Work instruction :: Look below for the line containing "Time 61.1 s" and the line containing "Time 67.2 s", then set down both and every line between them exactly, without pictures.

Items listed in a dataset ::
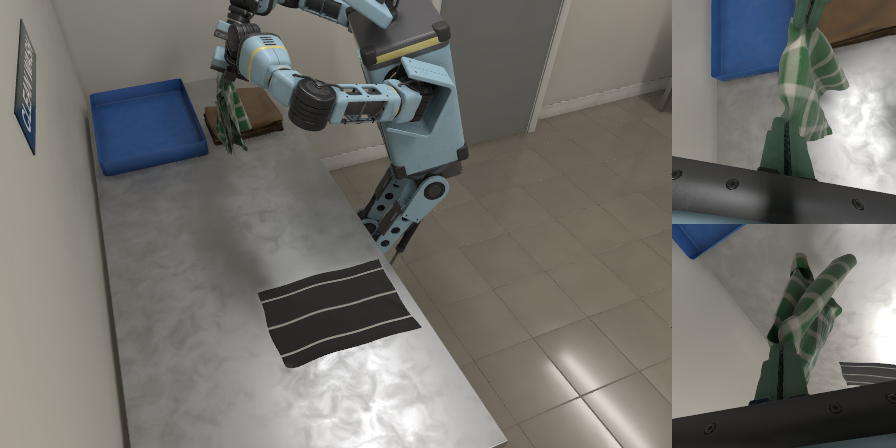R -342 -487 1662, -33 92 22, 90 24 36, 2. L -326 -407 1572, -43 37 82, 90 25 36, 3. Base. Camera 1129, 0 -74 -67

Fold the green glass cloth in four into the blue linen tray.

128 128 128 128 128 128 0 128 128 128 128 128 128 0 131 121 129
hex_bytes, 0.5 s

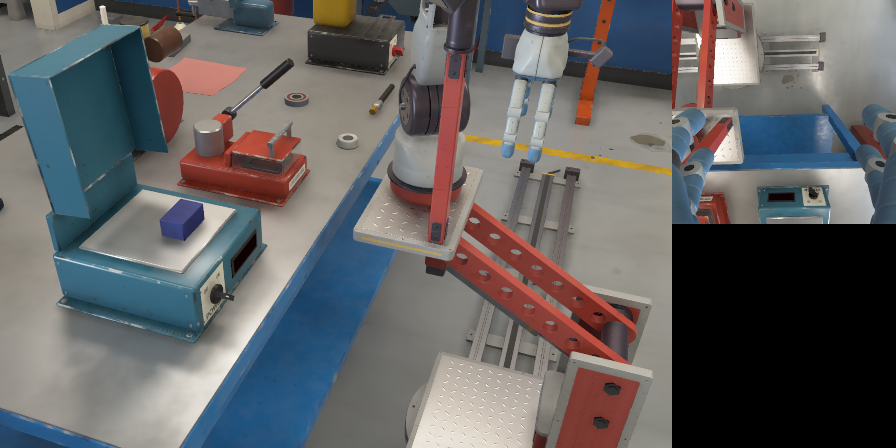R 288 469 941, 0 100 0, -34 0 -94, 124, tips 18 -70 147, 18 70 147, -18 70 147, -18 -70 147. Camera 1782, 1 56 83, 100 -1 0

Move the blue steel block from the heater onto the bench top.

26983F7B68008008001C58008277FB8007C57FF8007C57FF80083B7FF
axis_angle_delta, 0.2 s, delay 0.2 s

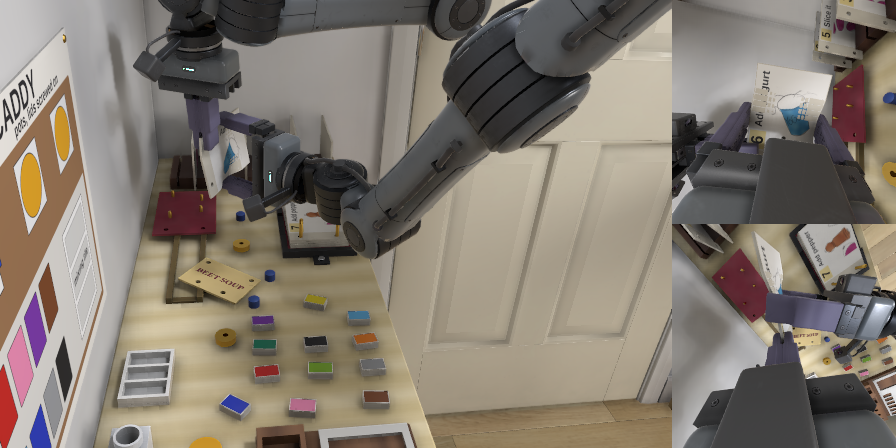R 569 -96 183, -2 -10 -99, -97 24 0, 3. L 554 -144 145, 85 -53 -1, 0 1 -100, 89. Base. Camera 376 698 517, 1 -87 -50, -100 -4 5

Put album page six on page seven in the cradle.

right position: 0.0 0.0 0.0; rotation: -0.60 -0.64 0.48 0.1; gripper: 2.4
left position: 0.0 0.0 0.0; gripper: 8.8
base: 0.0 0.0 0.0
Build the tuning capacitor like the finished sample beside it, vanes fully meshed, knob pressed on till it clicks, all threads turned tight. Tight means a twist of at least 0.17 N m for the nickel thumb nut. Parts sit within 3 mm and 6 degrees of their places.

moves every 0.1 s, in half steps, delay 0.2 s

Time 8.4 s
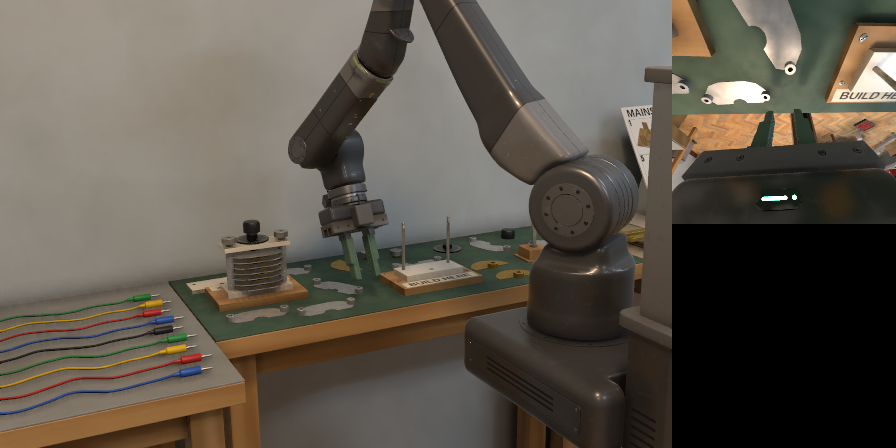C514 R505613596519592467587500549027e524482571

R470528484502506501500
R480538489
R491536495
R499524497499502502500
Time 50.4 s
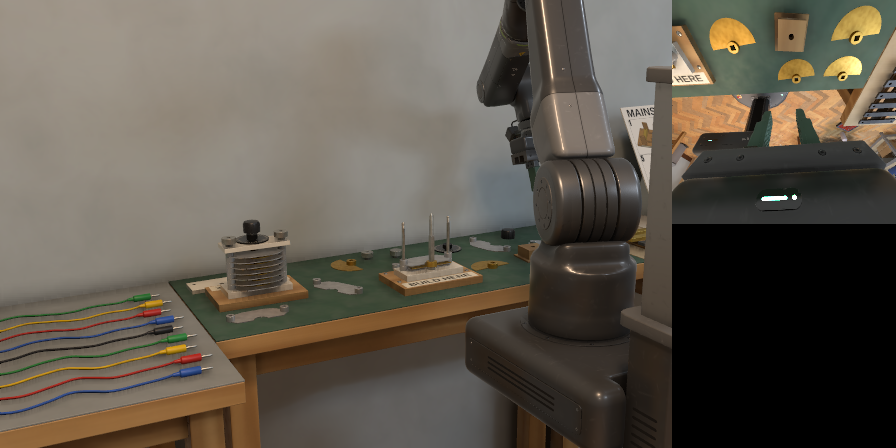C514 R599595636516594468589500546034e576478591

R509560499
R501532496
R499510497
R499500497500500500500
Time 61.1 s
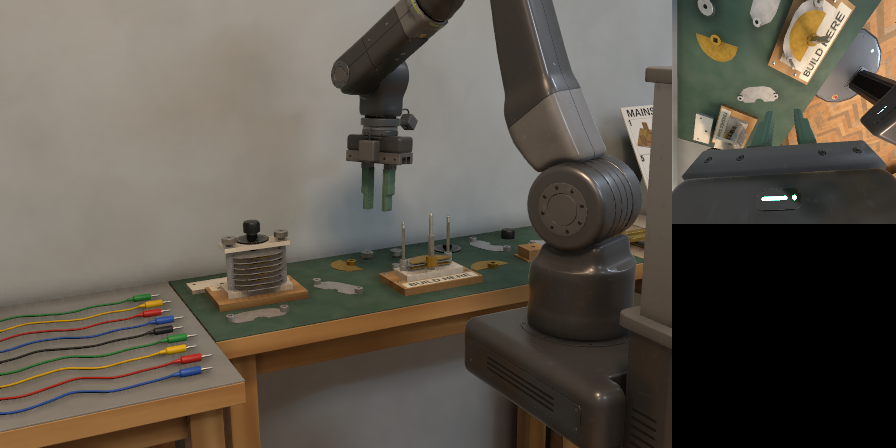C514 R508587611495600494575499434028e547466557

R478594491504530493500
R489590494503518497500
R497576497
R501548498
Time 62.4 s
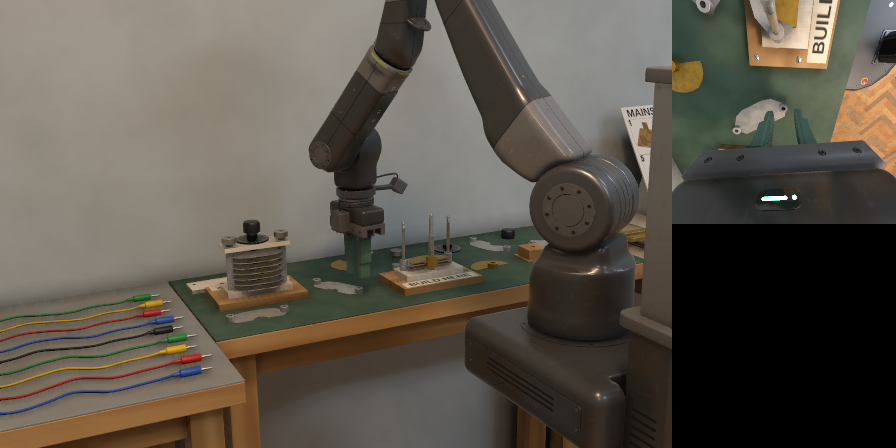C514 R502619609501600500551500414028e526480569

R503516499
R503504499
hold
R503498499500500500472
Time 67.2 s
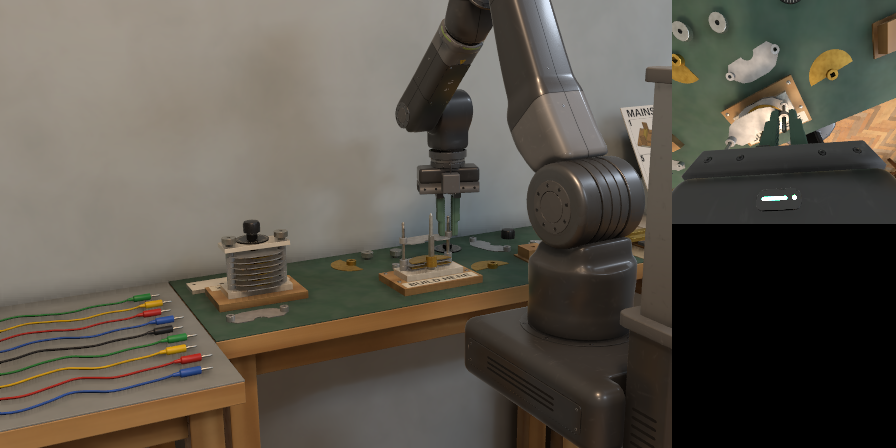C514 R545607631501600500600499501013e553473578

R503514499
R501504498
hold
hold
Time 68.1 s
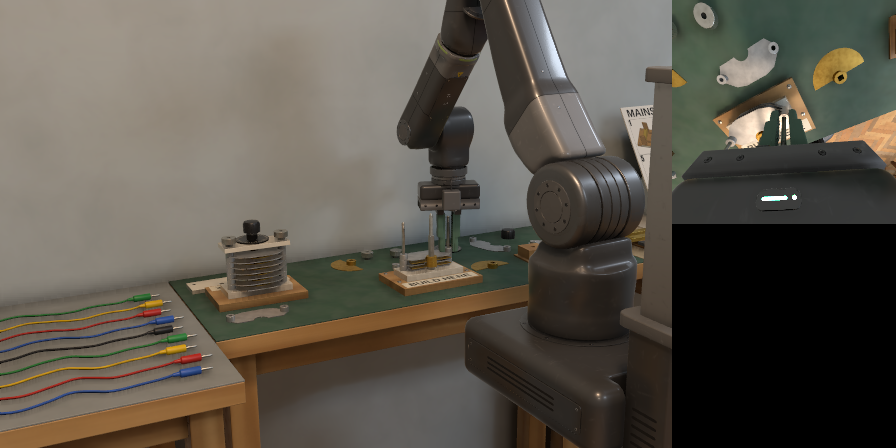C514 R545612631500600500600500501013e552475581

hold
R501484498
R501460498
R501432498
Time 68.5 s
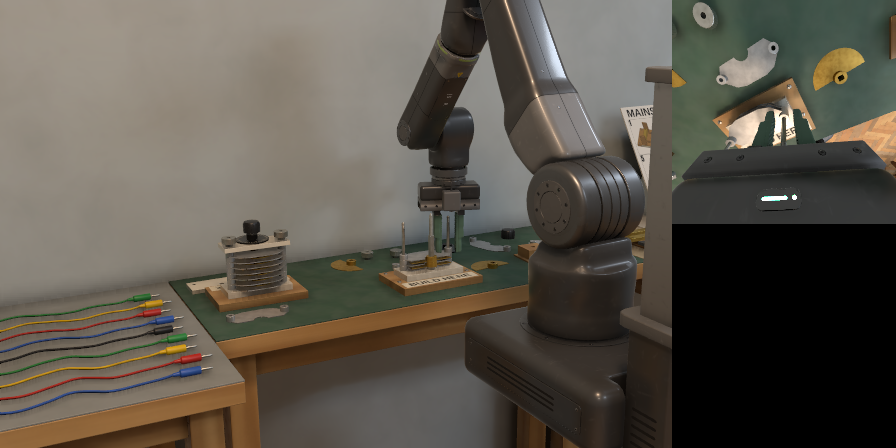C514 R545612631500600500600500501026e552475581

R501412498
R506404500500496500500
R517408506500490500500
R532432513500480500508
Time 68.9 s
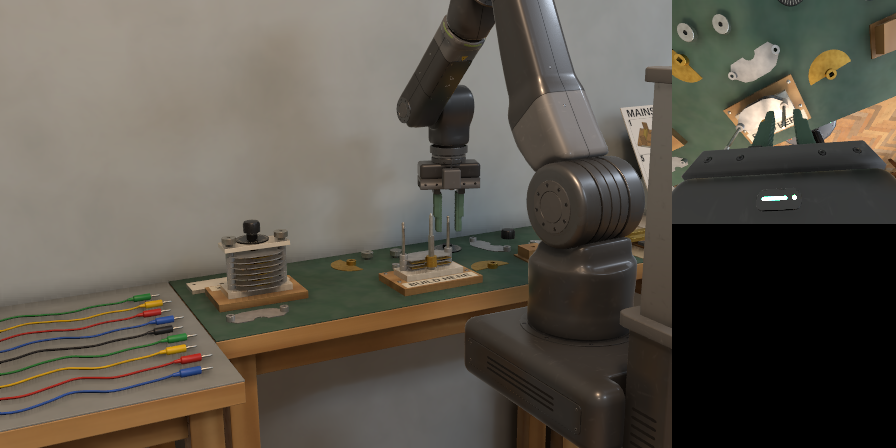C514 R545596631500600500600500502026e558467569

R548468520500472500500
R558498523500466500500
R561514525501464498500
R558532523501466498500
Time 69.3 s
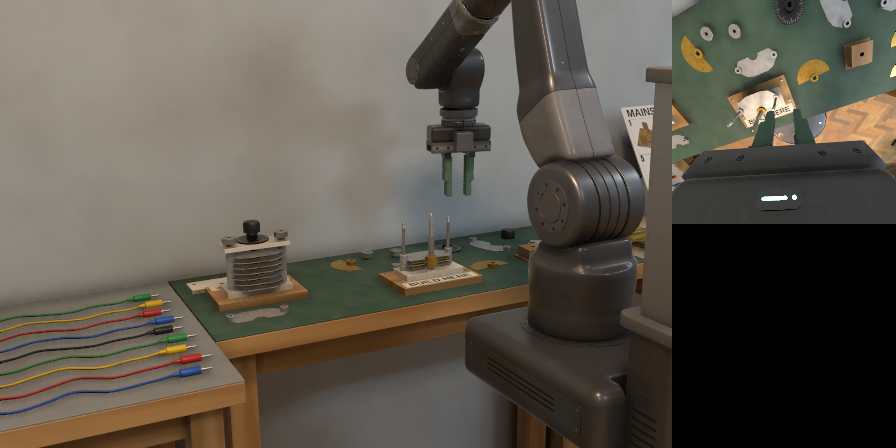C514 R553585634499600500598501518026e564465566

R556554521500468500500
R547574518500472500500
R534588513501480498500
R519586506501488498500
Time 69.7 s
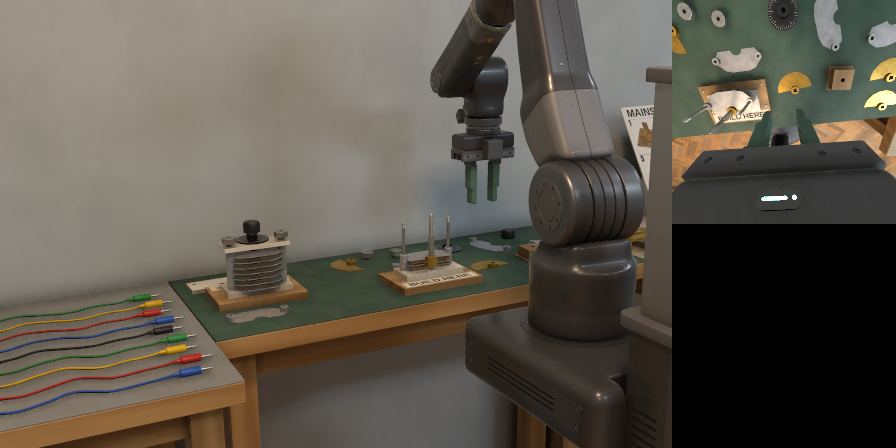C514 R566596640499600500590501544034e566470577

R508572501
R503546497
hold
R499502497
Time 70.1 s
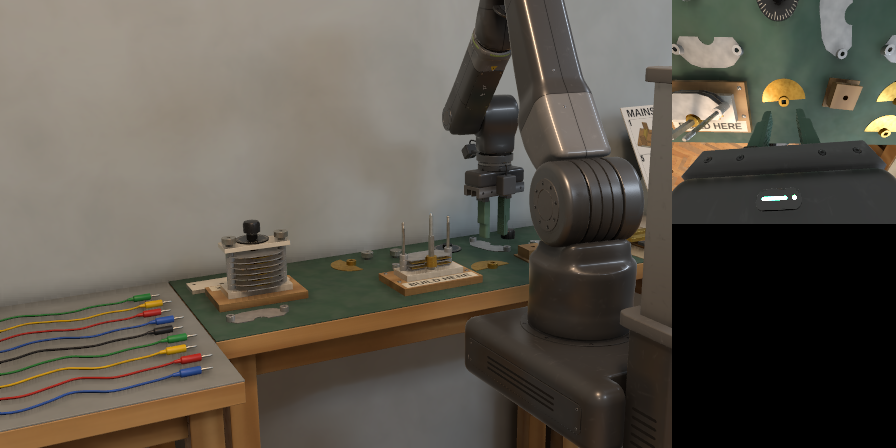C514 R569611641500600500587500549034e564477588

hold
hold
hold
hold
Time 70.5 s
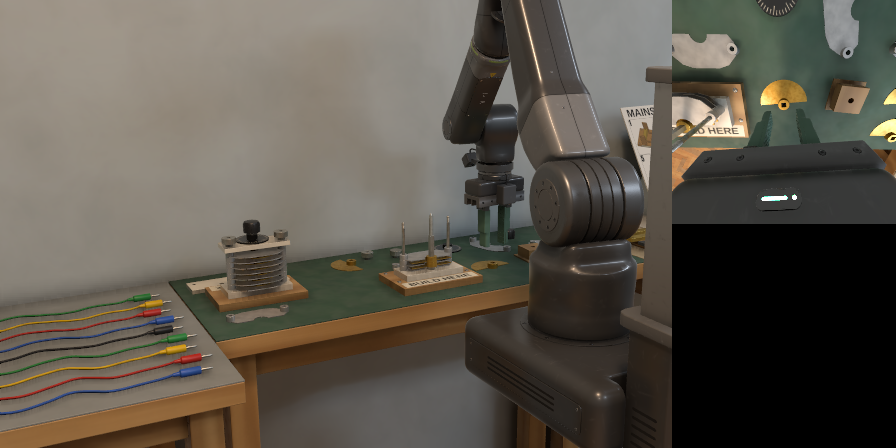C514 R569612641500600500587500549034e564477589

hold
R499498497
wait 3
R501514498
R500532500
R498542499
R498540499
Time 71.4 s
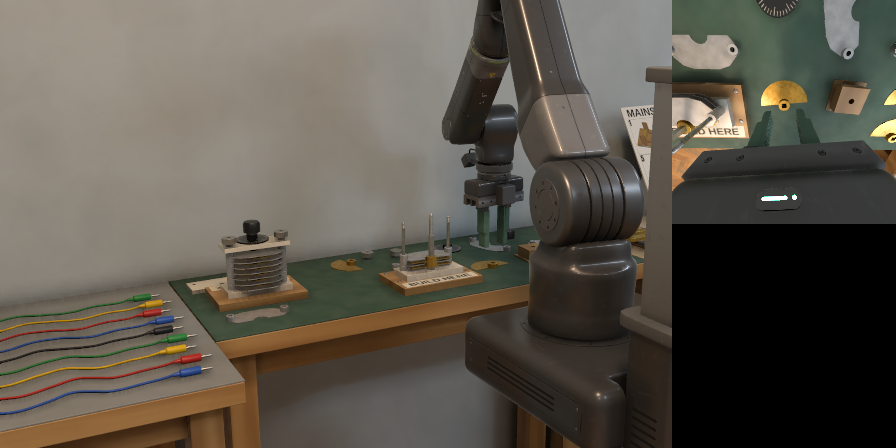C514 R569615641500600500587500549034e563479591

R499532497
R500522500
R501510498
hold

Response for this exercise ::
Time 61.1 s
C514 R508587611495600494575499434028e547466557

R478594491504530493500
R489590494503518497500
R497576497
R501548498
Time 62.4 s
C514 R502619609501600500551500414028e526480569

R503516499
R503504499
hold
R503498499500500500472
Time 67.2 s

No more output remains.